2008-04-04 Thread Ruth Anne Baumgartner
And then there are the Americans who assume EVERY British accent is a  
HIGH-CLASS British accent. Someone said to me about an acquaintance  
who does indeed speak with a Cockney accent, I love to hear his  
accent! It's so refined! And a friend who works at the stage supply  
company says she can always recognize one particular community- 
theater box office tape on the phone because the speaker has a phony  
British accent, which people seem to equate with being artistes!
(No offense intended to any true Brits out there who ARE artistes, or  
to Cockneys who ARE refined!)

--Ruth Anne Baumgartner
gipsy scholar and amateur costumer


On Apr 3, 2008, at 8:47 PM, Chris Bertani wrote:

 On 03 Apr 2008, Kate M Bunting wrote:

 Dianne wrote:
 Point was simply that it would be harder for an American to  
 distinguish
 between regional British accents, as it would be hard for someone  
 from
 England to distinguish between say, Michigan and Ohio.

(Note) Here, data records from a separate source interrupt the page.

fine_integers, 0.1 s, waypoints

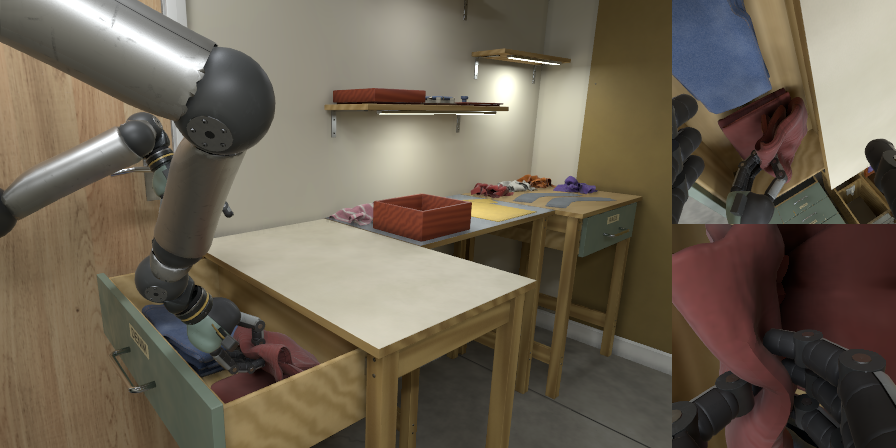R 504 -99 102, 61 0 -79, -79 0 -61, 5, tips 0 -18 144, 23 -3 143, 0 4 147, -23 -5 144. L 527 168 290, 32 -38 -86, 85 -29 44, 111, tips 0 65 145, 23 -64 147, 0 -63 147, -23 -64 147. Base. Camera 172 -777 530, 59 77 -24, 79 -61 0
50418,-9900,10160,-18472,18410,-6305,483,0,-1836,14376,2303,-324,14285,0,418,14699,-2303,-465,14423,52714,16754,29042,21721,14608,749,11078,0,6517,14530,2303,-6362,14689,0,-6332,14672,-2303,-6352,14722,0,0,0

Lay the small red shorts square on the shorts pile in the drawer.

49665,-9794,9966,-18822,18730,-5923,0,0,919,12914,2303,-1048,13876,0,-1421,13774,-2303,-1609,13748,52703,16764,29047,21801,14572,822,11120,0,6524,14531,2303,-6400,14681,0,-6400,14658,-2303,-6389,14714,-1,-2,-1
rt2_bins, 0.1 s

  and Susan Carroll-Clark replied :

 Those states in particular are a really good case in point.   
 There isn't
 an Ohio accent--there are three or four, at least.  There's the
 Cleveland/Northern accent (fairly nasal, somewhat akin to the  
 typical
 Michigan accent), the Appalachian accent (SE part of the state,  
 akin to
 West Virginia and eastern Kentucky), and two Midwestern accents -- 
 one a
 little more generic than the other (which involves people saying  
 warsh
 for wash and crick for creek).

 So are there several varieties of Yorkshire accent, as it's a  
 large county (my mother came from East Yorks.). My original point  
 was that Northern English speech in general is very different from  
 Cockney (working-class London) speech. Even I can tell the  
 difference between a New York and a Deep South accent!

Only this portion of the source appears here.